The above dynamics may be a few reasons that idea hasn’t translated directly to agriculture and that agtech plays don’t always follow a predictable 'up and to the right' sales story.
But I think the biggest challenge is that no matter how high impact or easy to use or <insert other positive tech adjectives> your product is, if you're selling into a cyclical, volatile, low-margin market then...it's just a bit harder than it would be otherwise.
But, of course, it's not impossible.
Frank Wooten, founder of Vence, spoke at the Animal Agtech summit about his first step as a founder, which was to look at financial statements with cattle producers in order to understand their economic context.
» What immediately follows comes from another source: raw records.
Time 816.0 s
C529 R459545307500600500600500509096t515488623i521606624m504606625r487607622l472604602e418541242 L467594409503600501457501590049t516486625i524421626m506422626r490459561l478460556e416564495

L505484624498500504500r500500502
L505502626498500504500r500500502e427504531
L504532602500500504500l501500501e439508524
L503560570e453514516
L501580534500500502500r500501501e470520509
He and his team then backed into their product design decisions based on that understanding of their customer's financial reality,
a complete flip in the order of operations many companies take.
IMO, flipping the order of operations in that equation is one example of the kind of thinking needed to be successful in markets that are cyclical, volatile, and relatively low margin.
Because it's not that there's no margin for an ROI-creating product; it's that there's minimal room for error in these types of businesses, which elevates the bar right out of the gate and demands a different level of creativity & intentionality from tech providers.
Perfect 3 points. Really we should use these as invetment criteria. An obscure point on noise I have been pondering. In manufacturing we talk about the need to have the tollerance band within 3 stdev of the mean. If so the process is "Under control". What that also means is you can attribute data to cause. If Signal to Noise is low, you can not. Six sigma takes this further to say you need to be at +/- 6 stdev. I sometimes feel like I am the only person that gets this (except all the other people that have been in manufacturing). I like it as an investment filter. And as a goal. In many ways I would like Vence, Earth Optics, Tillable, Sentara and Airable (and even Benson Hill) to optimize the variance. Frankly I would like all the crop input companies to minimize the variance. And all the measurement/data companies to observe the variance and their correlation.